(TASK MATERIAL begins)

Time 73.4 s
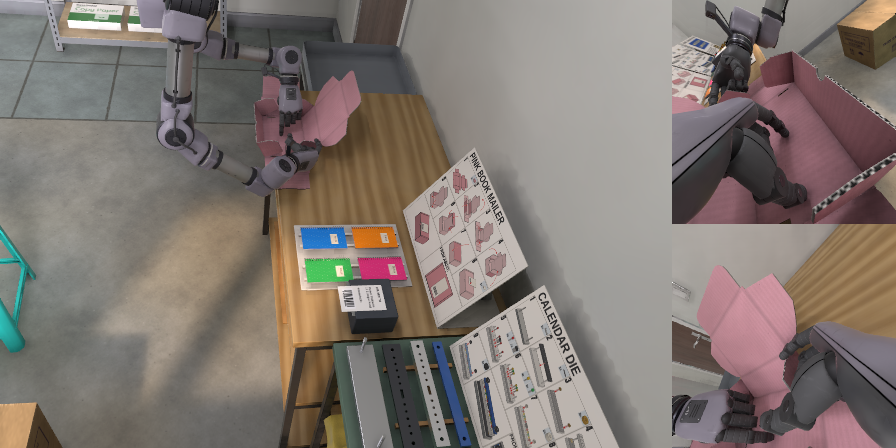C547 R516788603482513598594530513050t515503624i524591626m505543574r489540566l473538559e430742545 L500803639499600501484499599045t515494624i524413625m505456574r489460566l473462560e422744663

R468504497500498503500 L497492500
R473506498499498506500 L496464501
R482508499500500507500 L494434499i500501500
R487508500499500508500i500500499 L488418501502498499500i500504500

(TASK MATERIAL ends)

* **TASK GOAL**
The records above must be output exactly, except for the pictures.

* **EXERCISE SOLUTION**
Time 73.4 s
C547 R516788603482513598594530513050t515503624i524591626m505543574r489540566l473538559e430742545 L500803639499600501484499599045t515494624i524413625m505456574r489460566l473462560e422744663

R468504497500498503500 L497492500
R473506498499498506500 L496464501
R482508499500500507500 L494434499i500501500
R487508500499500508500i500500499 L488418501502498499500i500504500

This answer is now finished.